The project is a solid foundation with clean code, modern Angular practices, and full feature implementation. However, it is not yet production‑ready. The following areas require attention before deployment to real users.

What’s Missing for Production Readiness

Testing No unit, integration, or E2E tests → regressions may go unnoticed.

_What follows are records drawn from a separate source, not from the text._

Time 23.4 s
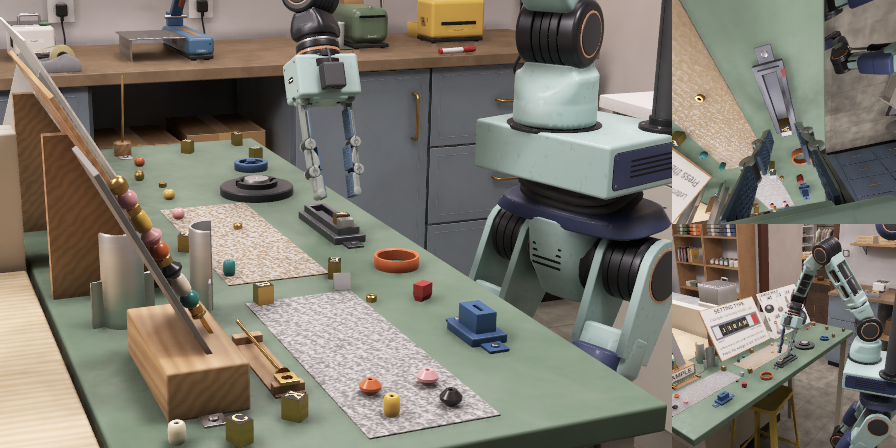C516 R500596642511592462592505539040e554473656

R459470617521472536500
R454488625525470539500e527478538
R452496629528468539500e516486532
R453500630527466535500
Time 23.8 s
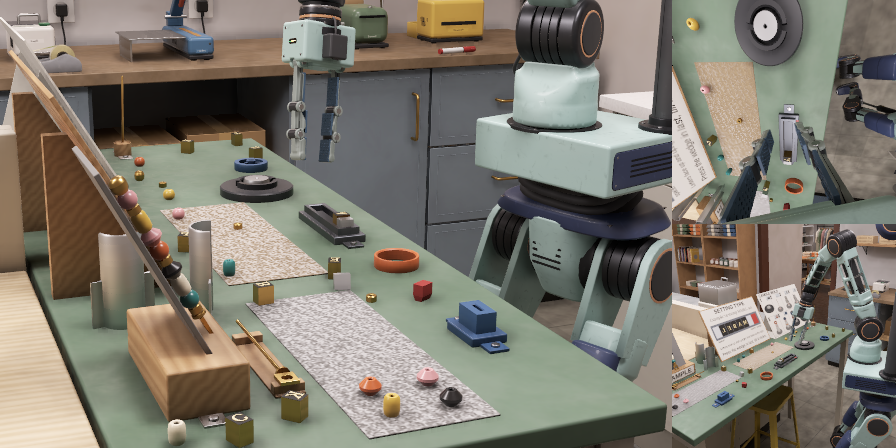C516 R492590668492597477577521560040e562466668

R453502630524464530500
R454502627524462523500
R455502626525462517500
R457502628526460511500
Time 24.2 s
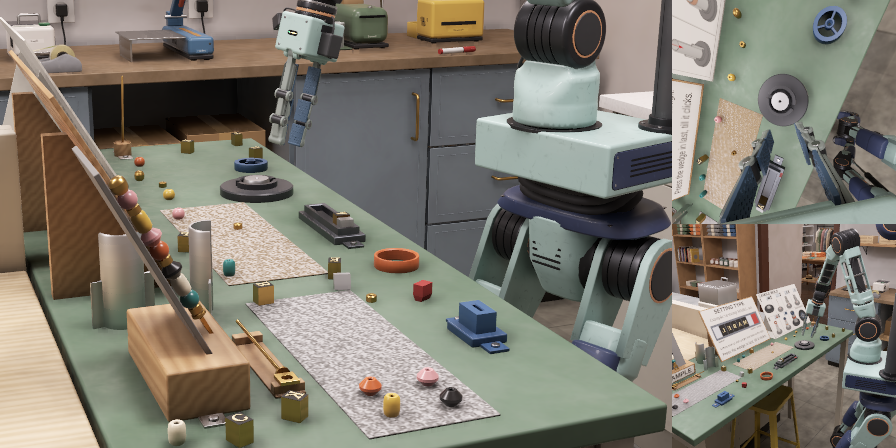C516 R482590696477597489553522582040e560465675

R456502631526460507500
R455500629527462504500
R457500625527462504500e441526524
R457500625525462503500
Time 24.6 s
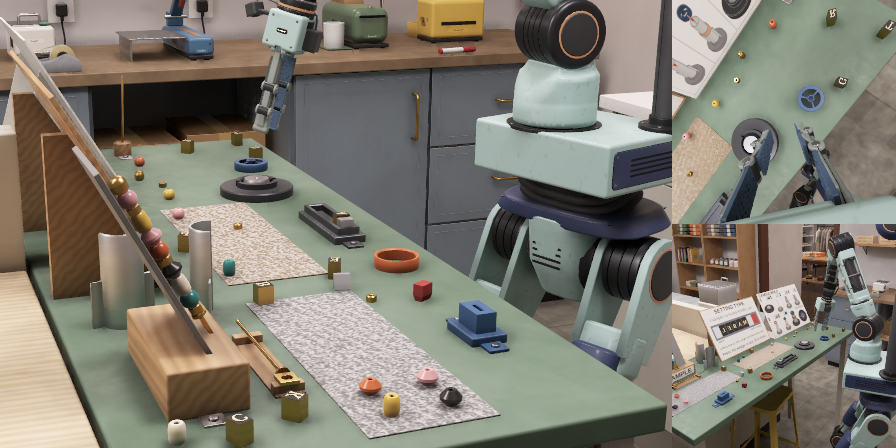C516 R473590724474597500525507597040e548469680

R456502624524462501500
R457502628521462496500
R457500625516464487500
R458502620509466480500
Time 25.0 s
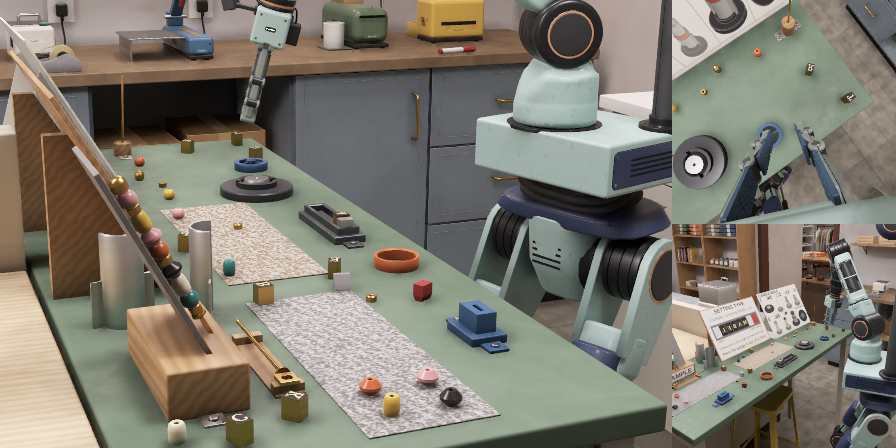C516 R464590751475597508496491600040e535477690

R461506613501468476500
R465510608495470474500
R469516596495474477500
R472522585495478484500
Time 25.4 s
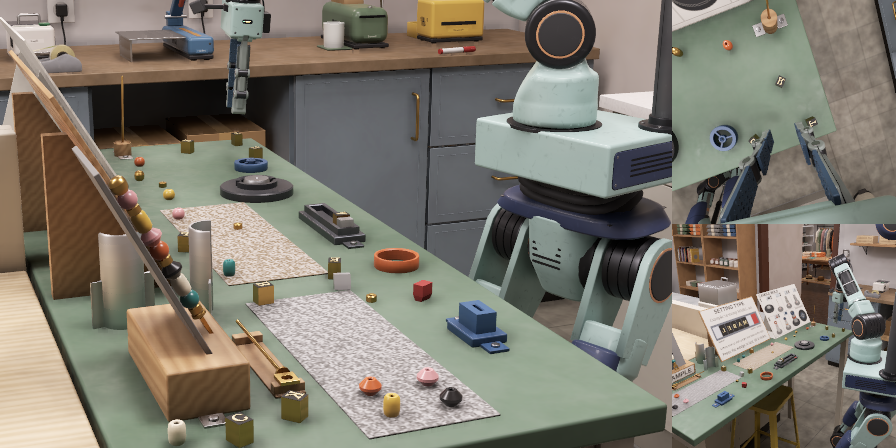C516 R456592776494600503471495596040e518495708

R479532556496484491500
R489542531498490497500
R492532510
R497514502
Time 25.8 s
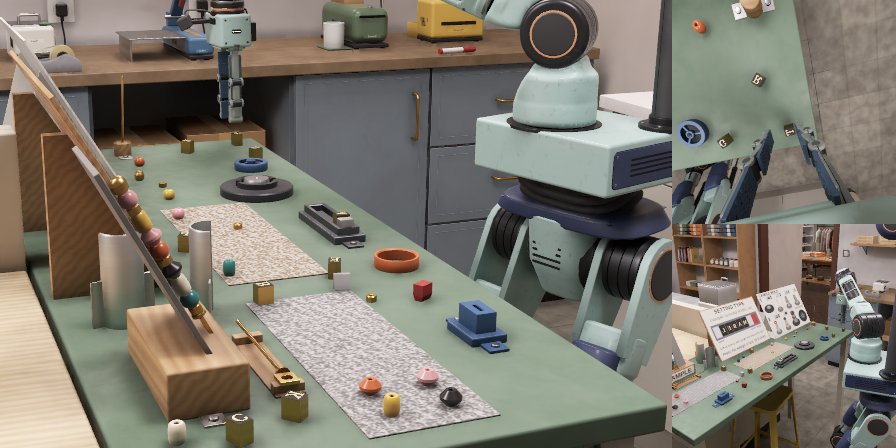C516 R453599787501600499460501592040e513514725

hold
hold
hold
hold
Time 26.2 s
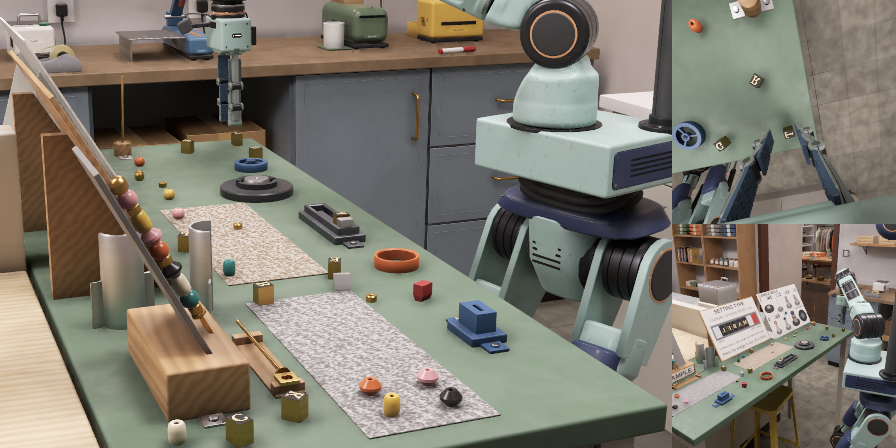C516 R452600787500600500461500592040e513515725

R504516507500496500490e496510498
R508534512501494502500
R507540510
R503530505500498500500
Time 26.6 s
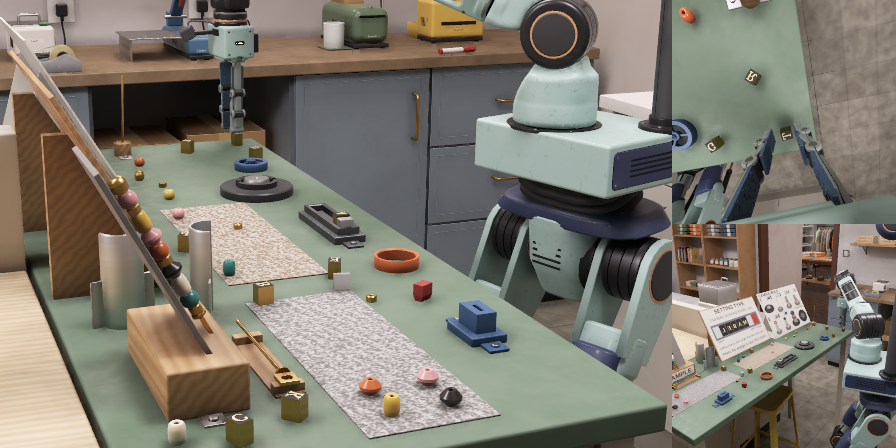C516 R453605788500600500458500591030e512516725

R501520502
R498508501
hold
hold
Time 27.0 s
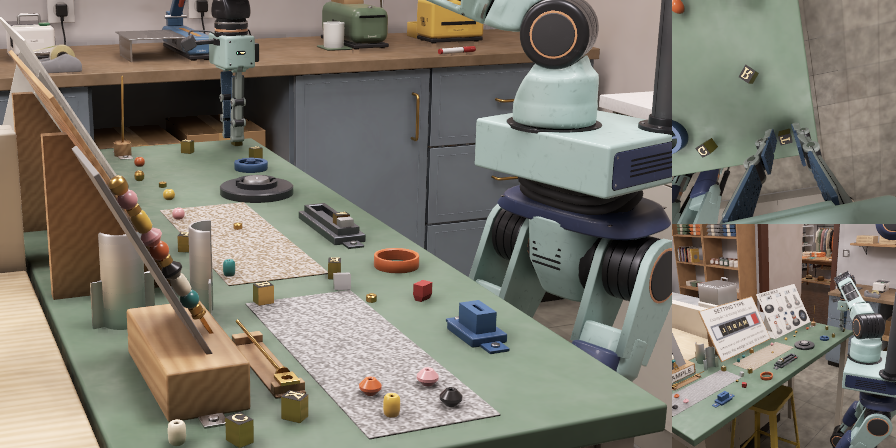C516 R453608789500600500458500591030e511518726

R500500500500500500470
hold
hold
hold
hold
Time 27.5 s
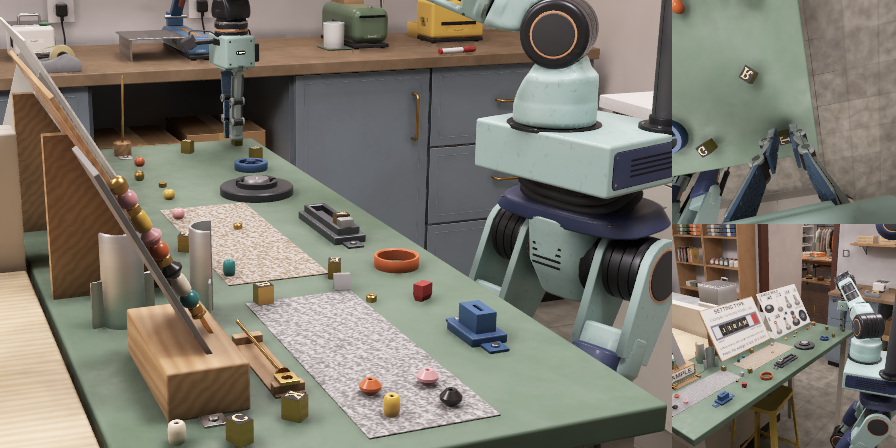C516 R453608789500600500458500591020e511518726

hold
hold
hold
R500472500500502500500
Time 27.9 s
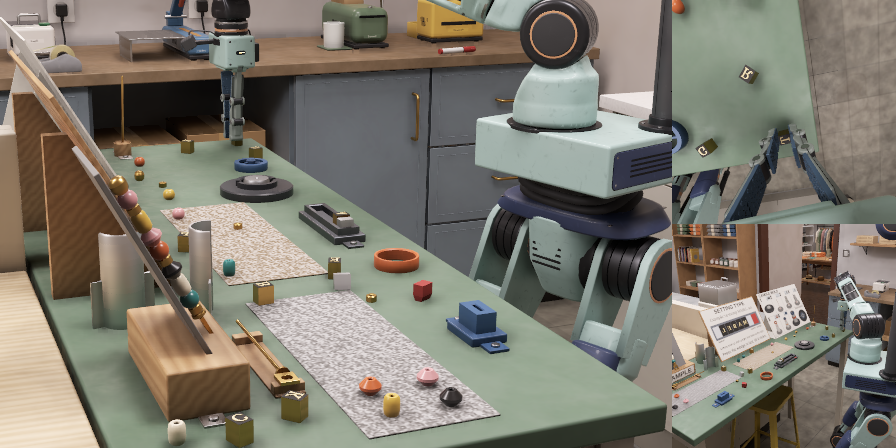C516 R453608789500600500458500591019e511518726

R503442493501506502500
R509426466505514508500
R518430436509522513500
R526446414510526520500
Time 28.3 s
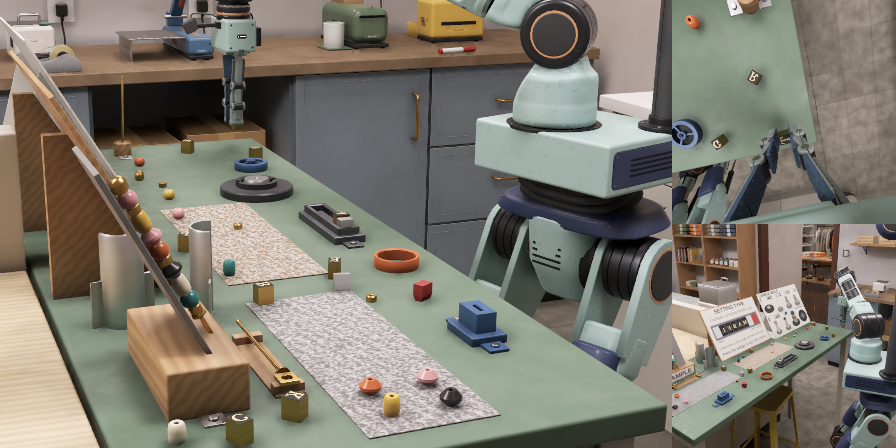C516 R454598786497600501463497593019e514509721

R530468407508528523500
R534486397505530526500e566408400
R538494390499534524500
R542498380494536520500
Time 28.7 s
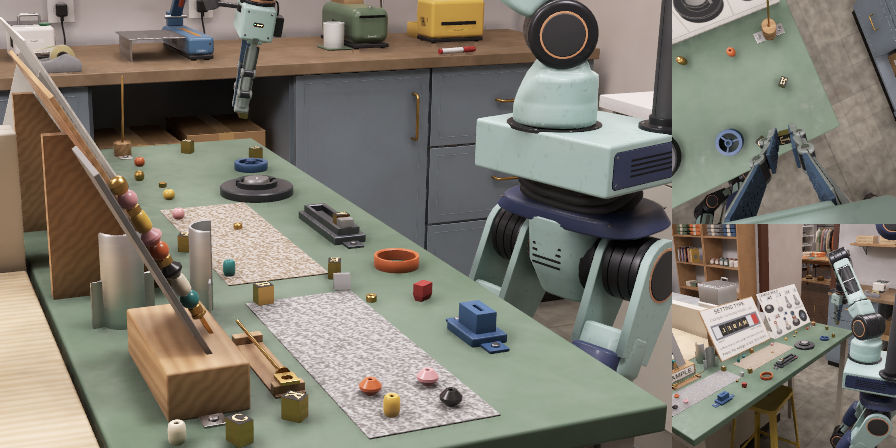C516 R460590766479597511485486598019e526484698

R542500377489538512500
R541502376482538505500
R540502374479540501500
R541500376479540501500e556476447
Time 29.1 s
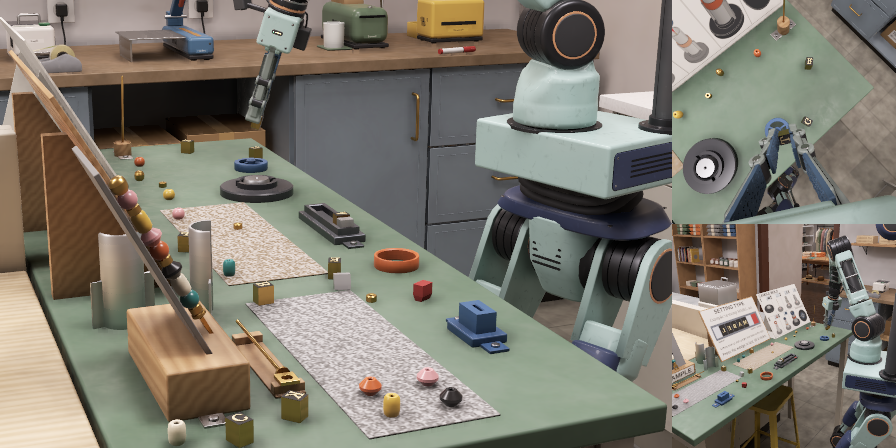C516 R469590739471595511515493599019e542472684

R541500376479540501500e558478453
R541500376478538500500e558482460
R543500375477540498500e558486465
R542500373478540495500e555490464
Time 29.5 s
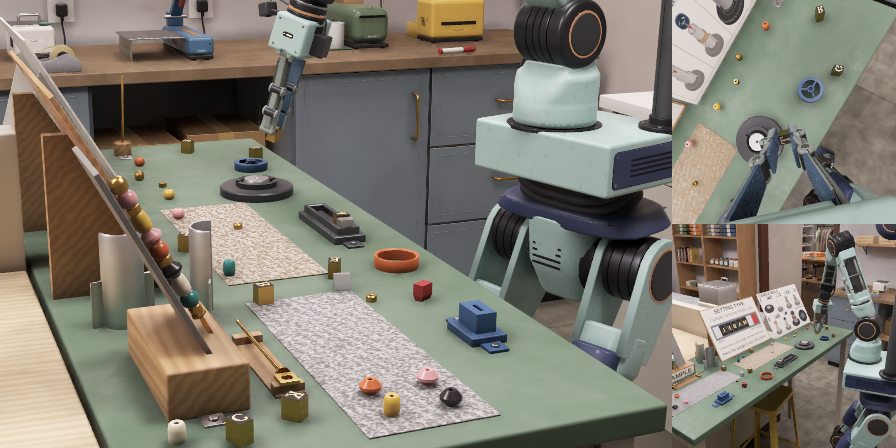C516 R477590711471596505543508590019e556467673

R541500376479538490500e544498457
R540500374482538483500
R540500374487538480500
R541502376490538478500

  • Unit tests (Jasmine/Karma) for components, services, sorting/filtering logic.
  • Integration tests for user flows (transfer → transaction list).
  • E2E tests (Cypress/Playwright) for critical journeys.

Accessibility

  • Missing ARIA labels, focus management.
  • Some colour contrasts may fail WCAG.
  • Keyboard navigation untested.
  • Add aria-label to icon buttons, aria-live for errors.
  • Trap focus in modal, return focus after dialog close.
  • Audit with axe DevTools; fix contrast ratios.

Performance

  • No lazy loading – fine now, but doesn’t scale.
  • Default change detection (ChangeDetectionStrategy.Default) causes unnecessary checks.
  • Base64 logos bloat bundle; background image not optimised.
  • Use ChangeDetectionStrategy.OnPush in all components.
  • Optimise images (WebP, srcset).
  • Add service worker (@angular/pwa) for offline capability.

Error Handling

  • No global error handler → uncaught errors break silently.
  • No loading/feedback states on form submission.
  • No resilience for network failures.
  • Implement ErrorHandler to log errors and show user‑friendly UI.
  • Add loading spinner & disable button during submit.
  • Use toast/snackbar for success/error feedback.

Code Quality

  • Mock JSON imported as any – no type safety.
  • Hardcoded strings (colours, asset paths) scattered.
  • No enforced linting/formatting.
  • Define TypeScript interface for mock data.
  • Move hardcoded values to constants / environment files.
  • Add ESLint, Prettier, Husky pre‑commit hooks.

Environment

  • No environment configuration – balance, API endpoints hardcoded.
  • Use Angular environments (environment.ts, environment.prod.ts).
  • Differentiate dev/prod settings.

Deployment

  • No CI/CD pipeline, no automated build/test/deploy.
  • Set up GitHub Actions / GitLab CI.
  • Deploy to static hosting (Netlify, Vercel).

Documentation

  • Add JSDoc comments for public methods & computed signals.
  • Create CONTRIBUTING.md.

⚙️ Setup & Running

# 1. Clone the repository
git clone <repo-url>
cd peachtree

# 2. Install dependencies
npm install

# 3. Start the development server
ng serve

# 4. Open the app
http://localhost:4200

About

Money Transfer App created with Angular v20. A responsive single‑page application for transferring money and viewing transaction history. Built with Angular 20, standalone components, signals, reactive forms, Angular Material Dialog, SCSS with BEM, and a desktop‑first responsive approach.